It has long been regarded as best practice in older forms of software testing to manually test and sign off on a product before automating the publishing of the sign off. Software test automation has always run one cycle behind manual test efforts in this configuration. The testing lifecycle has, however, experienced some important adjustments recently. It is quite challenging to manually achieve the necessary test coverage because the cycle itself only lasts a few weeks, sometimes even a few days. With the shift to an Agile development methodology over the past few years, test automation has unquestionably advanced up the development cycle.
Even before development could begin, test driven development introduced test automation. Despite the many benefits of test automation, there are still some important advantages to manual testing before test automation. It primarily improves the tester’s comprehension of the functionality of the product. The best way for a tester to learn about a product is to test it manually because such knowledge provides a comprehensive perspective of the product workflows, crucial situations, and different types of mistakes, enabling the tester to add more robust validations to the automated suite. When this is done consistently by all testers, at least during the first few product releases, there is a solid core product understanding and a close relationship between functional testing and test automation. As a result, the software test automation effort will have a higher return on investment and be easier to manage.
The Power of Integration
Today, plenty of new frameworks are emerging to assist functional testers (manual), who might not know programming, in taking on test automation. In comparison to a collection of merely lines of code that are weak on their asserts and lack a deep understanding of the product, test automation suites are now better in test coverage and validations because of this strong relationship between manual functional testers and test automation. At the end of the day, test automation must smoothly connect with the main functional test effort, where automation specialists will also need to participate in the human effort to grasp the nuances of the product.
The modern testing environment supports this by permitting both automation specialists and manual testers to fill the other’s shoes, which is an excellent step toward advancing quality. Therefore, the question of whether manual testing or test automation should come first should be replaced by one of tight integration—almost like a paired effort—between the two in order to maximize coverage, the effectiveness of the automation effort, and the camaraderie among the testers.
Exploring the Landscape on Smart Device Application Example
In the broadest sense, we use the term “smart devices” to describe equipment that supports audio and video communication, internet connectivity, and a variety of applications for end-user computing.
Before considering smart device application test automation, let’s first grasp the general landscape or possibilities to take into account while developing a thorough testing plan that incorporates both human and automated methodologies. We’ll examine this from both the software and hardware perspectives as well.
The underlying platform and the supported applications are what are in use in terms of software. The platform offers both closed-source and open-source alternatives. Regarding apps that are supported on these systems, you have hybrid applications, online applications that have been expanded to function on mobile platforms, and native built-in programs that are part of the vendor’s repository.
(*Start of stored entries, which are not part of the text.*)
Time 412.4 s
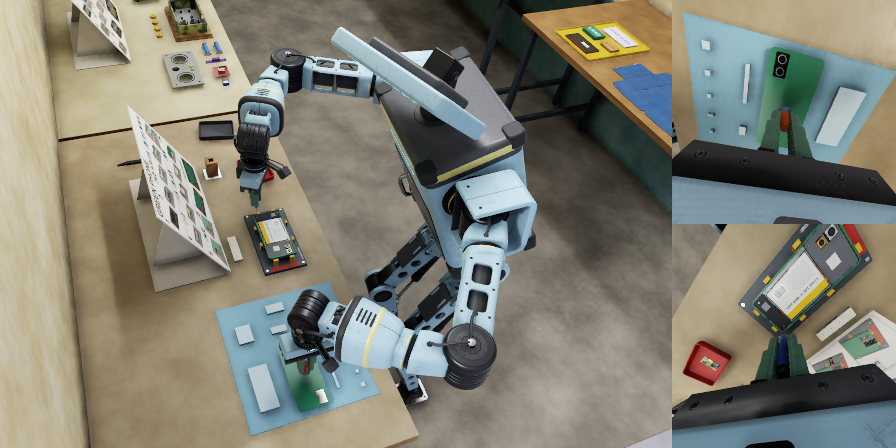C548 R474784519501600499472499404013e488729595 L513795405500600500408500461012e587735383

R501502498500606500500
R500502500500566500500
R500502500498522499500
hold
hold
The strategy must be adjusted based on the type of application that needs to be evaluated.
There are many form factor alternatives on the hardware side. To mention a few, there are smart devices designed as flips, touch screens, sliders, and bars. Although these don’t always directly affect testing, it’s vital to know the corresponding input type to determine if the instructions are entered using a keyboard, a touch screen, or by speaking them out loud. When creating your test matrix, keep this vital variable in mind.
Because compatibility testing is typically what is done on devices, while much of the functionality has already been tested for on a base platform, a large portion of the test efforts still occur to be manual, if you were to examine the testing strategies from a manual and automation standpoints. Since it might be expensive to have every device in-house, businesses typically turn to alternative tactics like employing devices for cloud testing, crowdsourcing testers, using device emulators, etc.
Navigating the Evolving Landscape of Test Automation
The market is always developing when the time comes to test automation for mobile devices. Tools for test automation designed for non-mobile scenarios might not always function well when used with mobile applications. For the particular purpose, they can require additional plug-ins, add-ons, or perhaps a whole other tool. Before choosing which tools to utilize, it is important to consider the type of application that will be automated (native, web, hybrid), as well as the underlying operating system (iOS, Android, Windows, etc.). While some tools may require access to the source code, others can be created and implemented using the executables that are already available.
When choosing which tool to employ, one must take into account the needs of each tool with regard to source code access, whether or not the automation is based on images (if it is, maintenance costs will be high), and the other aspects described in the post above. The bottom conclusion is that test automation for competent device applications is achievable, albeit developing. To develop a successful test automation plan, understand the constraints you operate under and begin with small batches where the return on investment will be significant.